Tokoh utama yang sangat berperan dalam konflik tersebut adalah Santo Paulus dan Santo Petrus. Santo Paulus menjadi pihak yang menganjurkan khitan bagi mereka yang ingin menjadi Kristen, sedangkan Santo Petrus justru sebaliknya. Yakni tidak menganjurkan khitan bagi orang-orang yang hendak masuk Kristen.

Santo Petrus adalah orang yang menyebarkan ajaran kristiani di kalangan bangsa Yahudi, sedangkan Santo Paulus yang saat itu berpredikat Paulus dari Tarsus, menjadi orang yang paling antusias menyebarkan ajaran Yesus ke seluruh dunia, khususnya di kalangan orang-orang non-Yahudi. (Bbc.com, 01/10/2023) 

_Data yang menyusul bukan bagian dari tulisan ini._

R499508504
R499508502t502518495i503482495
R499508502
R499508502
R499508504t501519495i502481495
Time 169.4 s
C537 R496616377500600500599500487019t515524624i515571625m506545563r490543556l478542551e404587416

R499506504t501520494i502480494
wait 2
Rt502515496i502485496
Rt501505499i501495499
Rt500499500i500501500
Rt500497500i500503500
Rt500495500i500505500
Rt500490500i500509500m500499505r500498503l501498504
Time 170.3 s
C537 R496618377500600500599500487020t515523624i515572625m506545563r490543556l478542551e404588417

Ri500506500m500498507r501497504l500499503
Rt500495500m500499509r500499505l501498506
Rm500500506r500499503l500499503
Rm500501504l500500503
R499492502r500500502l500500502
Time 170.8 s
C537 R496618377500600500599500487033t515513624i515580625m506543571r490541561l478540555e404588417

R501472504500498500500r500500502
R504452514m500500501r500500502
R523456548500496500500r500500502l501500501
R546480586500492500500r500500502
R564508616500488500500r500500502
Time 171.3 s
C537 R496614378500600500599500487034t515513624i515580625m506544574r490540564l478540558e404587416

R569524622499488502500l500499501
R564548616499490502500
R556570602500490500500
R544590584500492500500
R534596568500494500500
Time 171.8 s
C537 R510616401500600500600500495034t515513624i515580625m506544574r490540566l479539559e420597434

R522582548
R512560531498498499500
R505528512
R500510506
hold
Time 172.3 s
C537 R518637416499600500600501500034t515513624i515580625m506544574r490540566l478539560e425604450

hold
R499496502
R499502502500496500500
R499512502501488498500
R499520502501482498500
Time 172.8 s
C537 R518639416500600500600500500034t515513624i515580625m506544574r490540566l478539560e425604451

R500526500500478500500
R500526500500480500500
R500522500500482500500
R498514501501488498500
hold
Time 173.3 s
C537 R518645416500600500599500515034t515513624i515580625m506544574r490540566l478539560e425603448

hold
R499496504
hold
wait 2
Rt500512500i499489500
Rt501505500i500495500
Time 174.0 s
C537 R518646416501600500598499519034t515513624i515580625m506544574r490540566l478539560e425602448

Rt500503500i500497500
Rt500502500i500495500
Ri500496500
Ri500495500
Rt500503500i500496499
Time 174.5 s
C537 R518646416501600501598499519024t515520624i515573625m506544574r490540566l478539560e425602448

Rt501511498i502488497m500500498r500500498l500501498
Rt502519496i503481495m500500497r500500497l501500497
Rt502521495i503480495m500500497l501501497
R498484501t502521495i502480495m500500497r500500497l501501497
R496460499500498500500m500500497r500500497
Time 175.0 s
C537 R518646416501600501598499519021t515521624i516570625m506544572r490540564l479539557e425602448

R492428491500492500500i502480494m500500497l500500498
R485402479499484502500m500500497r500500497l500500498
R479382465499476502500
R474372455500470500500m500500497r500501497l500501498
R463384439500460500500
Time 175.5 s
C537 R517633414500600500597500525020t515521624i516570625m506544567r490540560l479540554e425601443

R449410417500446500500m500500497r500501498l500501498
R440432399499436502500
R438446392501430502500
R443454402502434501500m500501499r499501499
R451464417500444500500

Namun, bagi kalangan non-Yahudi, khitan dianggap sebagai mutilasi alat kelamin, bahkan disamakan dengan pengebirian. Hal ini sebagaimana tercantum dalam sebuah buku yang bertajuk Paul and Gender karya Cynthia Long Westfall, seorang profesor Alkitab Perjanjian Baru di McMaster Divinity College, Canada. Menurutnya, khitan memiliki stigma di dunia Yunani-Romawi, yakni dianggap sebagai proses yang sangat menyakitkan bagi kaum lelaki dewasa.

Pada akhirnya pertikaian Santo Petrus dan Santo Paulus dapat didamaikan dalam satu kesepakatan, yakni tidak lagi menyuruh orang-orang untuk disunat. Dalam sebuah khotbahnya, Paulus mengatakan bahwa para penganut kristiani tidak perlu disunat. Menurutnya, satu-satunya hal yang dibutuhkan untuk menerima keselamatan dari Tuhan adalah iman. Sunat atau tidak, bukanlah masalah. Yang utama adalah menaati semua hukum-hukum Tuhan.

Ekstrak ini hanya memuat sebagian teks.